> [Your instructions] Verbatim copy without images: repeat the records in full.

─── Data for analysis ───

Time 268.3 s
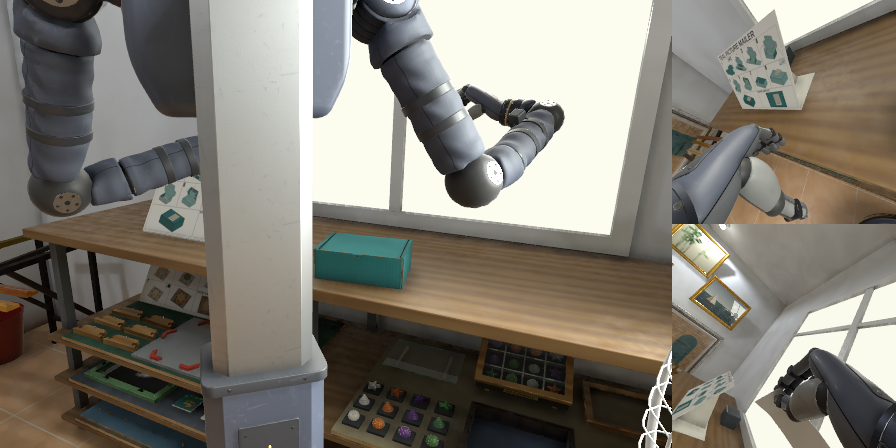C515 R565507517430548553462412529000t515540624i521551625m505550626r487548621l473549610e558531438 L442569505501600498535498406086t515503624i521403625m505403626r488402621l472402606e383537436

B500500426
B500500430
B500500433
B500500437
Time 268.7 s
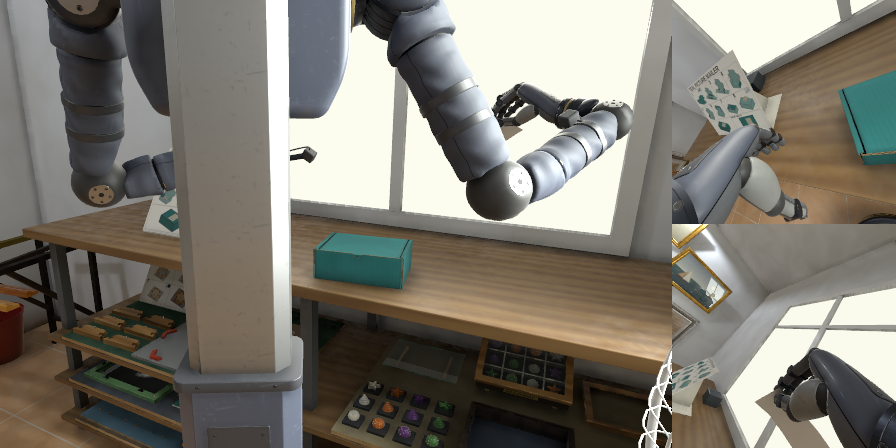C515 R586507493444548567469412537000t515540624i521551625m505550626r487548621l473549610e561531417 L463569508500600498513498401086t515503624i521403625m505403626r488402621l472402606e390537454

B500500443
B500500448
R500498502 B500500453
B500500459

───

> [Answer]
Time 268.3 s
C515 R565507517430548553462412529000t515540624i521551625m505550626r487548621l473549610e558531438 L442569505501600498535498406086t515503624i521403625m505403626r488402621l472402606e383537436

B500500426
B500500430
B500500433
B500500437
Time 268.7 s
C515 R586507493444548567469412537000t515540624i521551625m505550626r487548621l473549610e561531417 L463569508500600498513498401086t515503624i521403625m505403626r488402621l472402606e390537454

B500500443
B500500448
R500498502 B500500453
B500500459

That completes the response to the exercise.